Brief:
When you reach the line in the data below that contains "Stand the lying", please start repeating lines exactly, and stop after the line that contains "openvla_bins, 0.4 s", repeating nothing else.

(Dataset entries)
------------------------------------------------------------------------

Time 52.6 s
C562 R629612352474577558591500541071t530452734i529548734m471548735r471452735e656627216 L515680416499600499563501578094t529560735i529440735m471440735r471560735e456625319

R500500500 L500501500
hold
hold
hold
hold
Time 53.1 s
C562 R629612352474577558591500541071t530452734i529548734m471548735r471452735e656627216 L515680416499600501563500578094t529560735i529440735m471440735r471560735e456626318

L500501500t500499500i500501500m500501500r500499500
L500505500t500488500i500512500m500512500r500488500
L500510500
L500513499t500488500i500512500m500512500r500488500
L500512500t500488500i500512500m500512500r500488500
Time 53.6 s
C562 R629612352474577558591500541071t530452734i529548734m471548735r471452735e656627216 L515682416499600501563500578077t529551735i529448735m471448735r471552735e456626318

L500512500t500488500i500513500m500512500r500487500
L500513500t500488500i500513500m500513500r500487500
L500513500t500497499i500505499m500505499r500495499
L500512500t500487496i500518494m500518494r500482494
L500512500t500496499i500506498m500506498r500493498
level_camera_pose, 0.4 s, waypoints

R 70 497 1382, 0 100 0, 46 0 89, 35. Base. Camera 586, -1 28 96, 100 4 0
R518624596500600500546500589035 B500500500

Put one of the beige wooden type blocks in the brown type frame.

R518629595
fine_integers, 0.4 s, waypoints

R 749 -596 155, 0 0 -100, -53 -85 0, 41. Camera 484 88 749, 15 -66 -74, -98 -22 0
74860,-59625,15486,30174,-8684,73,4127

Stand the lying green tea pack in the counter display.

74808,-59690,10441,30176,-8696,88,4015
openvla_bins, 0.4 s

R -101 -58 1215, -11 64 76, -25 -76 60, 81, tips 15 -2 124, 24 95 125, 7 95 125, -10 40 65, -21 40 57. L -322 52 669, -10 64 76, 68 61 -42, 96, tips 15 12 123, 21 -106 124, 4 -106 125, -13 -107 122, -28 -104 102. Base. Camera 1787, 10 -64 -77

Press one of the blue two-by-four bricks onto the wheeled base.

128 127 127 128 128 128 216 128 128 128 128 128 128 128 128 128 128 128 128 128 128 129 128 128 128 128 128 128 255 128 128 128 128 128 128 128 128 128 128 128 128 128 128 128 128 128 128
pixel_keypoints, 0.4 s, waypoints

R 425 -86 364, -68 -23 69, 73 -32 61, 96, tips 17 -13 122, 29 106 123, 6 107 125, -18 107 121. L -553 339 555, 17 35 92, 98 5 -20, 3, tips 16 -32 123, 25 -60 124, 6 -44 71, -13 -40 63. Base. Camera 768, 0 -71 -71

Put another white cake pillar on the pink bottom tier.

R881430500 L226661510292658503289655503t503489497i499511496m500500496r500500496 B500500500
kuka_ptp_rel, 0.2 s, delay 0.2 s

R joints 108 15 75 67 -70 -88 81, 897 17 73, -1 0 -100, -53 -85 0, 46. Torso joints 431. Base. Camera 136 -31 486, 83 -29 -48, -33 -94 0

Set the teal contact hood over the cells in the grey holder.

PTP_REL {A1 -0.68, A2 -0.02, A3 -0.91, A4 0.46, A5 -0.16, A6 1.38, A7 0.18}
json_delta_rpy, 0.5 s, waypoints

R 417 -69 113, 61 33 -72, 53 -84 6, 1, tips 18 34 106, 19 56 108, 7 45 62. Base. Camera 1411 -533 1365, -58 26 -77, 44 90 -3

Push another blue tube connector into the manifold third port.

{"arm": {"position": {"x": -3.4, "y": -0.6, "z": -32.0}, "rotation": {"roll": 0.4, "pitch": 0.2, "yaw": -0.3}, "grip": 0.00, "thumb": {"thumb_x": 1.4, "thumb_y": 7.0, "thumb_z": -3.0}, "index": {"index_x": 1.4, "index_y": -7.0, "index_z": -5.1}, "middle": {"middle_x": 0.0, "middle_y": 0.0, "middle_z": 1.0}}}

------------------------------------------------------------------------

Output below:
Stand the lying green tea pack in the counter display.

74808,-59690,10441,30176,-8696,88,4015
openvla_bins, 0.4 s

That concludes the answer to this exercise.